Helder Mota Filipe demonstrou ainda “perplexidade” perante o facto de o Governo, mesmo com uma ministra farmacêutica, não fazer qualquer referência ao medicamento. Referiu que já demonstrou essa perplexidade ao ministério da Saúde, lembrando que “no programa tudo o que está é despesa. Não há nada que gere riqueza e é uma falha grave”. “Não se fala em tornar Portugal competitivo em ensaios clínicos ou no desenvolvimento da indústria farmacêutica de ponta. Espero que se note no Programa de Emergência. Temos medicamentos a entrar a três e quatro milhões de euros por doente.

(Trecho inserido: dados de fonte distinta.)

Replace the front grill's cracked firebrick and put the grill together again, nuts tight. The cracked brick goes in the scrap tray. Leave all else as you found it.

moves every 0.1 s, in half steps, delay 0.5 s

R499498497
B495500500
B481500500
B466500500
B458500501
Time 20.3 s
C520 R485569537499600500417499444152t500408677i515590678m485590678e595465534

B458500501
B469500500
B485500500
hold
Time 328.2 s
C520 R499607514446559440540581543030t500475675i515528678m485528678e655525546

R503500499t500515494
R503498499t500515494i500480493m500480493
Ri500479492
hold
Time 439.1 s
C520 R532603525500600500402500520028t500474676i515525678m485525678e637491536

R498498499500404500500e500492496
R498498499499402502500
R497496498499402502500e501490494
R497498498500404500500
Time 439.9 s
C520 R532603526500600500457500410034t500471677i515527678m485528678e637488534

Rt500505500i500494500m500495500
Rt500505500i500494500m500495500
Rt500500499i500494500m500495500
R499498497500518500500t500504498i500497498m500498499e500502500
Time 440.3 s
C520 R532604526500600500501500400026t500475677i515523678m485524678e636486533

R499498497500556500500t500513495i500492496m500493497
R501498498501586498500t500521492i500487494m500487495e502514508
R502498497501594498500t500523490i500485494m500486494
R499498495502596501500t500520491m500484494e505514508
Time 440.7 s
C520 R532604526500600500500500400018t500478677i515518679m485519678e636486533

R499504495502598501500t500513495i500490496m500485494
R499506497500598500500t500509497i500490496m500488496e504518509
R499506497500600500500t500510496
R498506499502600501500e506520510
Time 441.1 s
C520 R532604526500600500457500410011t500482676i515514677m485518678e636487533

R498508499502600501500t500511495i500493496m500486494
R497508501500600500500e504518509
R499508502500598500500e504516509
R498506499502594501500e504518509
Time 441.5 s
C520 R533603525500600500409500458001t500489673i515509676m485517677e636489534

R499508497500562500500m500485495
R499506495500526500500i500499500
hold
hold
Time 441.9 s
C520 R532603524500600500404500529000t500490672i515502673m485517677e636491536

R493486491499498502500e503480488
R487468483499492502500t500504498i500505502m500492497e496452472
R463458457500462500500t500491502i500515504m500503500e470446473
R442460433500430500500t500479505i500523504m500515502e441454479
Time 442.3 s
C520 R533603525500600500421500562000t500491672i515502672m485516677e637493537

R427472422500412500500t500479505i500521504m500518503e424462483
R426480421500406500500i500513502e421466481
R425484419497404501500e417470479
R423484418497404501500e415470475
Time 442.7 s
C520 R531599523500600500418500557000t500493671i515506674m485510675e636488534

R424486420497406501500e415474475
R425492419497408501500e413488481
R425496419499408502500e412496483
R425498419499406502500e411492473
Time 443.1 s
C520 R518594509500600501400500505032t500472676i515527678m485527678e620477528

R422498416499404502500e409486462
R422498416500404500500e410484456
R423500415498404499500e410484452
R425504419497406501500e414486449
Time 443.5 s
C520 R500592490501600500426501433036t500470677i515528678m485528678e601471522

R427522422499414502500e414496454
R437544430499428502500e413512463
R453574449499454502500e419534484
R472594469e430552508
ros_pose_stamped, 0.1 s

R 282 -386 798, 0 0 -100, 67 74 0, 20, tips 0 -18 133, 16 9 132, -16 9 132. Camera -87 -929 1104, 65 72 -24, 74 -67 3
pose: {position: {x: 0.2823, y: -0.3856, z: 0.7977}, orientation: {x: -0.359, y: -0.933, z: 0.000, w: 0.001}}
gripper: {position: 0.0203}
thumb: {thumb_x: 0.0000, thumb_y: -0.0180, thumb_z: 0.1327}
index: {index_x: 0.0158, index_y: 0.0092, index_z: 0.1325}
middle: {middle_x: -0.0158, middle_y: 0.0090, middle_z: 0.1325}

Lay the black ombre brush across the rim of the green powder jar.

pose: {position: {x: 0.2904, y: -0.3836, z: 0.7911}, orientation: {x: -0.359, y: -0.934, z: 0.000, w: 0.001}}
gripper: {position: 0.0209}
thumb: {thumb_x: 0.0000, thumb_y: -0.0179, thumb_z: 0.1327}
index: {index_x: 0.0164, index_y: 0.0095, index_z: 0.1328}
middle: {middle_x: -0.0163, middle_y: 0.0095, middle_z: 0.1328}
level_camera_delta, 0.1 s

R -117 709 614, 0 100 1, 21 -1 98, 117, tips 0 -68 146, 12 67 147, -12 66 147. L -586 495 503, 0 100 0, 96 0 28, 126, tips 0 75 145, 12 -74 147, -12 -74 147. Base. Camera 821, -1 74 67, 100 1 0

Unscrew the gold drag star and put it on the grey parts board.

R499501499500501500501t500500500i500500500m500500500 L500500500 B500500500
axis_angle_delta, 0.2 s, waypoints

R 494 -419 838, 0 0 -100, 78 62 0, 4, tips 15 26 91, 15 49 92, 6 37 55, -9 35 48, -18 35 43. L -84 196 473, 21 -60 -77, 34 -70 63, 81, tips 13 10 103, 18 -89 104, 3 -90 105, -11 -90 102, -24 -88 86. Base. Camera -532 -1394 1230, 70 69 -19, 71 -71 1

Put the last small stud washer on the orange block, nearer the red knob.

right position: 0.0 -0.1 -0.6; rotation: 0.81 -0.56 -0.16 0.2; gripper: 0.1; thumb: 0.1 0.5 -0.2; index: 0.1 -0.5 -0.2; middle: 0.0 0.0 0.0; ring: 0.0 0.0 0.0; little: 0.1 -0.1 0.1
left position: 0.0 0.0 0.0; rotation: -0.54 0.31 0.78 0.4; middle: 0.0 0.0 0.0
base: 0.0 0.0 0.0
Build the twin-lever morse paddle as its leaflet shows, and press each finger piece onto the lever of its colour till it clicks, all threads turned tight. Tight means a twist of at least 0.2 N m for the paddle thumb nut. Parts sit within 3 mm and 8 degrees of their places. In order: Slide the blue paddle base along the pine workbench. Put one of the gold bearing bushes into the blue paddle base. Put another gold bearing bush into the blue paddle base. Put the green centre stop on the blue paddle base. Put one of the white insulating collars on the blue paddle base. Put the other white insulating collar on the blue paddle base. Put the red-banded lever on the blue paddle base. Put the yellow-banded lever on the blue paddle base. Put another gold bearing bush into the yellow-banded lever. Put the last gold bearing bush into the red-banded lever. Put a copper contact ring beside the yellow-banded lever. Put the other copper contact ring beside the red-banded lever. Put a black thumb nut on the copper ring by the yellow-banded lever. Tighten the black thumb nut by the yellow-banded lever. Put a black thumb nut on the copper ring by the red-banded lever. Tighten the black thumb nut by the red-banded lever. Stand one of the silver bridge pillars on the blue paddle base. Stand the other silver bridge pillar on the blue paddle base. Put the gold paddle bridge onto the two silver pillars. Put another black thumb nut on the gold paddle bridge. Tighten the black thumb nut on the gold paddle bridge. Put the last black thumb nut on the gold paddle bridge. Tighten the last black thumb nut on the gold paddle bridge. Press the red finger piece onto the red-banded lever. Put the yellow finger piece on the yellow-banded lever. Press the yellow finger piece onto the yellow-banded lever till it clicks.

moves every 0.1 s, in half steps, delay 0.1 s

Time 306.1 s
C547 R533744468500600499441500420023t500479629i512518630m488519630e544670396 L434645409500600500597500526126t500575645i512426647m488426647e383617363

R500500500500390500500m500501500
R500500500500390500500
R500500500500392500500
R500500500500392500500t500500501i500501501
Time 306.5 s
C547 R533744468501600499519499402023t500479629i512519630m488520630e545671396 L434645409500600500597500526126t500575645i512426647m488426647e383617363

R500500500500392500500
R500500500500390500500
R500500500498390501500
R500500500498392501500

A nova realidade está aí, nenhum político pode acordar amanhã. Daí não entender a ignorância sobre a necessidade de farmacêuticos, quando se tem de equacionar a utilização de de medicamentos e de dispositivos de milhões. É fundamental que haja reavaliação dos medicamentos para perceber se continuam a valer o que se paga por eles”, não se coibiu de dizer.

E referiu ainda: “Faltam recursos e uma estrutura para que aconteça de forma mais automatizada, mas vai ter de acontecer. As terapias avançadas vão ser mais comuns, para doenças mais comuns e a manterem-se caras. Temos de estimular os genéricos e os biossimilares. Tenho a secreta esperança de que a ministra da Saúde vai dar um estatuto diferente ao Infarmed que lhe permita ter os recursos e as condições suficientes”.

A mais de meio do mandato como bastonário, Helder Mota Filipe falou sobre o futuro, admitindo “predisposição de concorrer a um segundo mandato”. Dizendo que tem “o programa praticamente cumprido”, lamenta que ainda não haja reconhecimento dos farmacêuticos do SNS, que merecem melhores condições e um “papel mais preventivo”. É apenas isto que “não está feito”.

“Estávamos a discutir com a DE-SNS a intervenção no rastreio do cólon e reto e a identificação de situações compatíveis com a doença mental. Entram meio milhão de pessoas por dia nas farmácias e há um potencial imenso. Muitas vezes, nas conversas tidas na farmácia é possível identificar o sofrimento mental. Queremos mecanismos de marcação de consulta ou de referenciação formal para não deixar a pessoa desamparada, entra e sai da farmácia com uma informação, mas sem ter entrado no sistema e é importante que entre o mais cedo possível”, finalizou.